Objective: Multicystic encephalomalacia (EMQ) is a pediatric entity where the brain tissue is substituted by cavities of variably sizes.
Patients and methods: Nineteen children diagnosed of EMQ were studied retrospectively. We analyzed the etiology, diagnosis and the clinical and radiological evolution.

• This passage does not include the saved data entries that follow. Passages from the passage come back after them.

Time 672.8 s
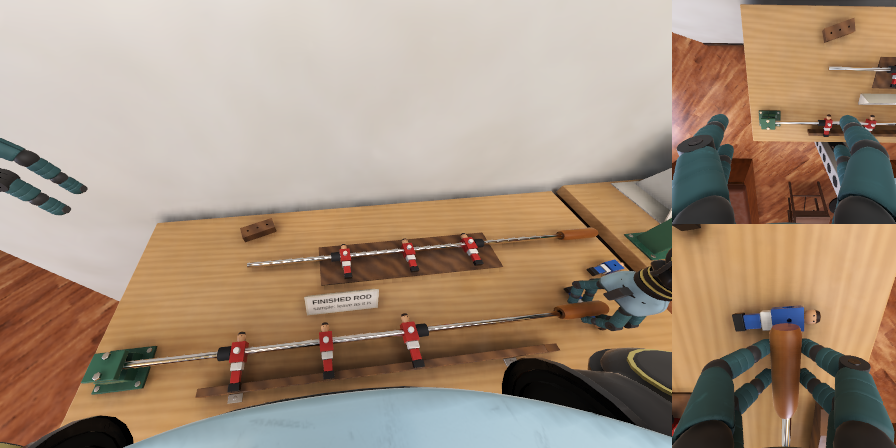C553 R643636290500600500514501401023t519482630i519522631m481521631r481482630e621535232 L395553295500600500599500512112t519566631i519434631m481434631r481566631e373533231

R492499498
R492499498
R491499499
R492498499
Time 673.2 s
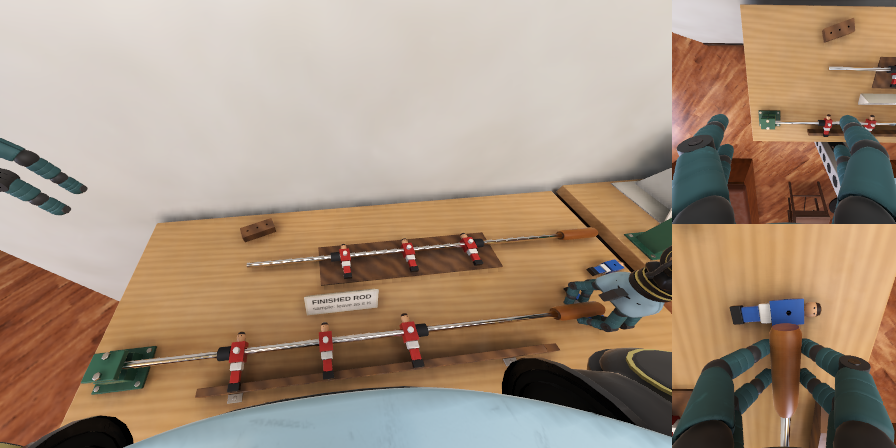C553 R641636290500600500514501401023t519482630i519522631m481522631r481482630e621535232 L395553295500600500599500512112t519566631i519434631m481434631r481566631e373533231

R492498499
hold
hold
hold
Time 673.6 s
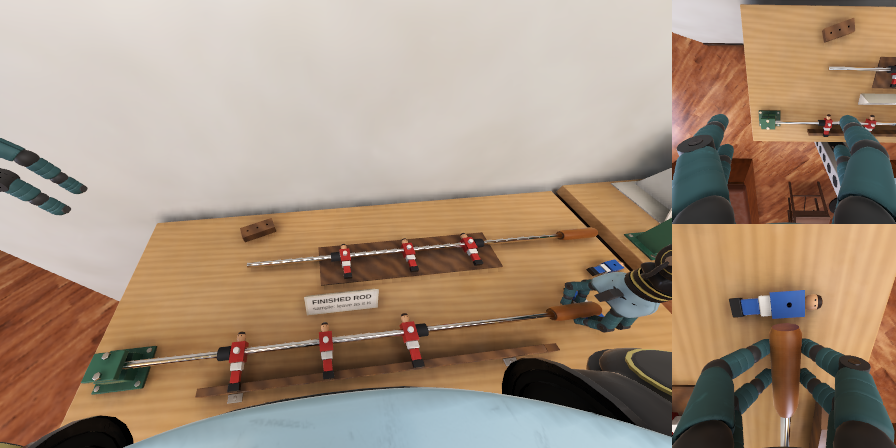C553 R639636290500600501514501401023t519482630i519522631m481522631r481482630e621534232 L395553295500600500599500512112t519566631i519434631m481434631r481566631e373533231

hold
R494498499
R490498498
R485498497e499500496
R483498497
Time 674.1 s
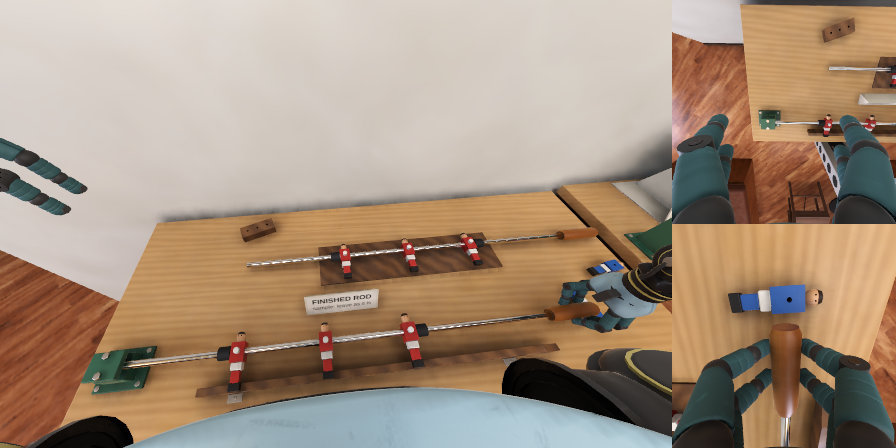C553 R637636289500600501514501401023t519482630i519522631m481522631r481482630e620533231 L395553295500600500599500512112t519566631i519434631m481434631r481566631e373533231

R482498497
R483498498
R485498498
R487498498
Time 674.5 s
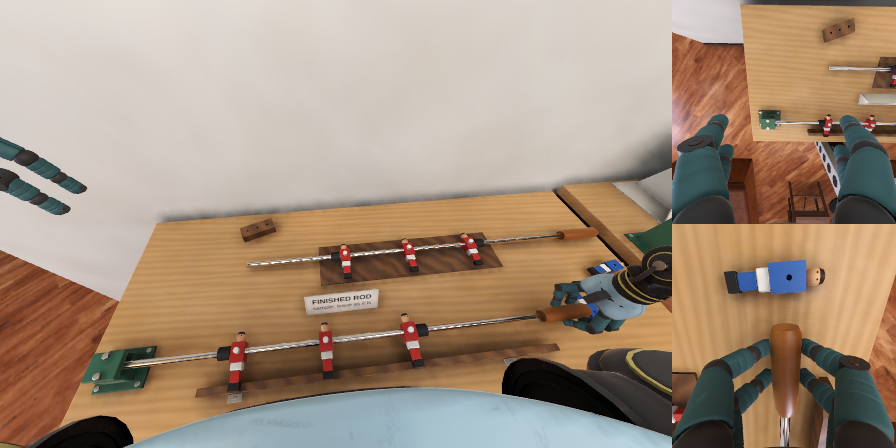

Results: There were three different etiologies: twin pregnancy, 12 cases; perinatal hypoxia, 4 cases; perinatal infection, 1 case; cardiac arrest, 1 case; and 1 patient with multiple embolism of unknown cause. The diagnosis of EMQ was made with cerebral ultrasonography (14 patients), computed tomography (19 patients) and magnetic resonance imaging (5 patients). We stress the utility of cerebral ultrasonography in early and reliable diagnosis of EMQ. The clinical development was unfavorable. We studied the outcome of 15 patients. Two children died. Eleven patients (73%) show severe consequences (mental retardation, microcephaly, spastic tetraplegia, and in 7 children epilepsy). In 2 cases, the radiological development was hydranencephaly. Examination of the 4 remaining children (26.66%) revealed a spastic hemiplegia.
Conclusions: EMQ is a rare disease in childhood and has a very poor outcome, for this reason early diagnosis is very important. To this effect, cerebral ultrasonography is the imaging modality of choice.